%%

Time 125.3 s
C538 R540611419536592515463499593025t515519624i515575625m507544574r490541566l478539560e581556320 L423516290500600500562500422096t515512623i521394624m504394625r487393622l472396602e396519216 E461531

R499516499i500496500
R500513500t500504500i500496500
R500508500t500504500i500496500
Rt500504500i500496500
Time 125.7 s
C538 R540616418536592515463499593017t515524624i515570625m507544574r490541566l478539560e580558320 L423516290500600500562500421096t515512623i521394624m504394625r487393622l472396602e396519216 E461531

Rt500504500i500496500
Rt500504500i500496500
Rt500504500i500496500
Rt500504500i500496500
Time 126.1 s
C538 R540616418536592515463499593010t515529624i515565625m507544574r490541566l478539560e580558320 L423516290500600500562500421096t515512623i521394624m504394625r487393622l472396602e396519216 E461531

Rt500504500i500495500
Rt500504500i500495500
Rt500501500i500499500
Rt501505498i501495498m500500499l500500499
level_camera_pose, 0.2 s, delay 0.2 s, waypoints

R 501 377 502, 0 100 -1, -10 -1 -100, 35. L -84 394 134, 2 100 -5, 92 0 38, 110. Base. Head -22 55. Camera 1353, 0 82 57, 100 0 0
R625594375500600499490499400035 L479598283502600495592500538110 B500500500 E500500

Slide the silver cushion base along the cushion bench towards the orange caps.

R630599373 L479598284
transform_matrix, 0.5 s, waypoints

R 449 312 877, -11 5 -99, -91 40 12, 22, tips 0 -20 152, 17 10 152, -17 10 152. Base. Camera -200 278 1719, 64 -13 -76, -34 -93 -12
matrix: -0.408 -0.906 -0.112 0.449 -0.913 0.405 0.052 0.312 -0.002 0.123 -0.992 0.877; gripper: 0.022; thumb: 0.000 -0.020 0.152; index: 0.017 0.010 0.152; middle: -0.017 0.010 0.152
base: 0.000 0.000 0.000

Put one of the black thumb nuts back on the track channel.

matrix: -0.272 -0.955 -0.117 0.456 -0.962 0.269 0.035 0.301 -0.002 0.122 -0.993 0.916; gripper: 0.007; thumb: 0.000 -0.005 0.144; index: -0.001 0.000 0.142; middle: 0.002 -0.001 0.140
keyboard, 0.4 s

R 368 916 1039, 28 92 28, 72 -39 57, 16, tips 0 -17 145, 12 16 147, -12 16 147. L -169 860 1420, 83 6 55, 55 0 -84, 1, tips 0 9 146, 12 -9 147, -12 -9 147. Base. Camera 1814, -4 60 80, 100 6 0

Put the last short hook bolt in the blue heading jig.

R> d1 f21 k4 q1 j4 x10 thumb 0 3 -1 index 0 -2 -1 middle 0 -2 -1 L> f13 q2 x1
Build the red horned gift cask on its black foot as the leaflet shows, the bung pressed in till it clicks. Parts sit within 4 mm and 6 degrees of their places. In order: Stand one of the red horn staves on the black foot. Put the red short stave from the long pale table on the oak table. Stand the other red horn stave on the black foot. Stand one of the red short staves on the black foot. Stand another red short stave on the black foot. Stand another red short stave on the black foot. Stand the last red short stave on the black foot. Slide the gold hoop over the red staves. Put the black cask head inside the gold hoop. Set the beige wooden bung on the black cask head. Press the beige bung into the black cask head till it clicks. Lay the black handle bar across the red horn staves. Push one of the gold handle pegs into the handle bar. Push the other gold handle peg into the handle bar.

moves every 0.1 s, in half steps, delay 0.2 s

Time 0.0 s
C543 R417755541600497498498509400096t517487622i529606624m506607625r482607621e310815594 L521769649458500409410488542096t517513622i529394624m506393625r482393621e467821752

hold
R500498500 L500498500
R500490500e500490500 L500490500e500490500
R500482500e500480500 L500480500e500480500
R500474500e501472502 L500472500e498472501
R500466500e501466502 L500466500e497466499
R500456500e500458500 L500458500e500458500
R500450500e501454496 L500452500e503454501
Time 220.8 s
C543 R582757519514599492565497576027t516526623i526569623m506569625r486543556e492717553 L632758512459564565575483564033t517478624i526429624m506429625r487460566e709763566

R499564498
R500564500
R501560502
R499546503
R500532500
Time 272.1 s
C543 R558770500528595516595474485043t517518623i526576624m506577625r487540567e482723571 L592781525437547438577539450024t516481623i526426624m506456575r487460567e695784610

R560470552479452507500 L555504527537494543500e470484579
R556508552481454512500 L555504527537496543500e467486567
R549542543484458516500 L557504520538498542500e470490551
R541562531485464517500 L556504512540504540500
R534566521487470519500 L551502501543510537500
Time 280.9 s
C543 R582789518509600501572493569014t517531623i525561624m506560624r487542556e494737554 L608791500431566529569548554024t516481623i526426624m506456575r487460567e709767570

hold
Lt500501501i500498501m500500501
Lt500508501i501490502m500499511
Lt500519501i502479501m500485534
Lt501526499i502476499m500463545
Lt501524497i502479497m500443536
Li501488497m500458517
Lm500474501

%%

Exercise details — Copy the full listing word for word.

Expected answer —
Time 125.3 s
C538 R540611419536592515463499593025t515519624i515575625m507544574r490541566l478539560e581556320 L423516290500600500562500422096t515512623i521394624m504394625r487393622l472396602e396519216 E461531

R499516499i500496500
R500513500t500504500i500496500
R500508500t500504500i500496500
Rt500504500i500496500
Time 125.7 s
C538 R540616418536592515463499593017t515524624i515570625m507544574r490541566l478539560e580558320 L423516290500600500562500421096t515512623i521394624m504394625r487393622l472396602e396519216 E461531

Rt500504500i500496500
Rt500504500i500496500
Rt500504500i500496500
Rt500504500i500496500
Time 126.1 s
C538 R540616418536592515463499593010t515529624i515565625m507544574r490541566l478539560e580558320 L423516290500600500562500421096t515512623i521394624m504394625r487393622l472396602e396519216 E461531

Rt500504500i500495500
Rt500504500i500495500
Rt500501500i500499500
Rt501505498i501495498m500500499l500500499
level_camera_pose, 0.2 s, delay 0.2 s, waypoints

R 501 377 502, 0 100 -1, -10 -1 -100, 35. L -84 394 134, 2 100 -5, 92 0 38, 110. Base. Head -22 55. Camera 1353, 0 82 57, 100 0 0
R625594375500600499490499400035 L479598283502600495592500538110 B500500500 E500500

Slide the silver cushion base along the cushion bench towards the orange caps.

R630599373 L479598284
transform_matrix, 0.5 s, waypoints

R 449 312 877, -11 5 -99, -91 40 12, 22, tips 0 -20 152, 17 10 152, -17 10 152. Base. Camera -200 278 1719, 64 -13 -76, -34 -93 -12
matrix: -0.408 -0.906 -0.112 0.449 -0.913 0.405 0.052 0.312 -0.002 0.123 -0.992 0.877; gripper: 0.022; thumb: 0.000 -0.020 0.152; index: 0.017 0.010 0.152; middle: -0.017 0.010 0.152
base: 0.000 0.000 0.000

Put one of the black thumb nuts back on the track channel.

matrix: -0.272 -0.955 -0.117 0.456 -0.962 0.269 0.035 0.301 -0.002 0.122 -0.993 0.916; gripper: 0.007; thumb: 0.000 -0.005 0.144; index: -0.001 0.000 0.142; middle: 0.002 -0.001 0.140
keyboard, 0.4 s

R 368 916 1039, 28 92 28, 72 -39 57, 16, tips 0 -17 145, 12 16 147, -12 16 147. L -169 860 1420, 83 6 55, 55 0 -84, 1, tips 0 9 146, 12 -9 147, -12 -9 147. Base. Camera 1814, -4 60 80, 100 6 0

Put the last short hook bolt in the blue heading jig.

R> d1 f21 k4 q1 j4 x10 thumb 0 3 -1 index 0 -2 -1 middle 0 -2 -1 L> f13 q2 x1
Build the red horned gift cask on its black foot as the leaflet shows, the bung pressed in till it clicks. Parts sit within 4 mm and 6 degrees of their places. In order: Stand one of the red horn staves on the black foot. Put the red short stave from the long pale table on the oak table. Stand the other red horn stave on the black foot. Stand one of the red short staves on the black foot. Stand another red short stave on the black foot. Stand another red short stave on the black foot. Stand the last red short stave on the black foot. Slide the gold hoop over the red staves. Put the black cask head inside the gold hoop. Set the beige wooden bung on the black cask head. Press the beige bung into the black cask head till it clicks. Lay the black handle bar across the red horn staves. Push one of the gold handle pegs into the handle bar. Push the other gold handle peg into the handle bar.

moves every 0.1 s, in half steps, delay 0.2 s

Time 0.0 s
C543 R417755541600497498498509400096t517487622i529606624m506607625r482607621e310815594 L521769649458500409410488542096t517513622i529394624m506393625r482393621e467821752

hold
R500498500 L500498500
R500490500e500490500 L500490500e500490500
R500482500e500480500 L500480500e500480500
R500474500e501472502 L500472500e498472501
R500466500e501466502 L500466500e497466499
R500456500e500458500 L500458500e500458500
R500450500e501454496 L500452500e503454501
Time 220.8 s
C543 R582757519514599492565497576027t516526623i526569623m506569625r486543556e492717553 L632758512459564565575483564033t517478624i526429624m506429625r487460566e709763566

R499564498
R500564500
R501560502
R499546503
R500532500
Time 272.1 s
C543 R558770500528595516595474485043t517518623i526576624m506577625r487540567e482723571 L592781525437547438577539450024t516481623i526426624m506456575r487460567e695784610

R560470552479452507500 L555504527537494543500e470484579
R556508552481454512500 L555504527537496543500e467486567
R549542543484458516500 L557504520538498542500e470490551
R541562531485464517500 L556504512540504540500
R534566521487470519500 L551502501543510537500
Time 280.9 s
C543 R582789518509600501572493569014t517531623i525561624m506560624r487542556e494737554 L608791500431566529569548554024t516481623i526426624m506456575r487460567e709767570

hold
Lt500501501i500498501m500500501
Lt500508501i501490502m500499511
Lt500519501i502479501m500485534
Lt501526499i502476499m500463545
Lt501524497i502479497m500443536
Li501488497m500458517
Lm500474501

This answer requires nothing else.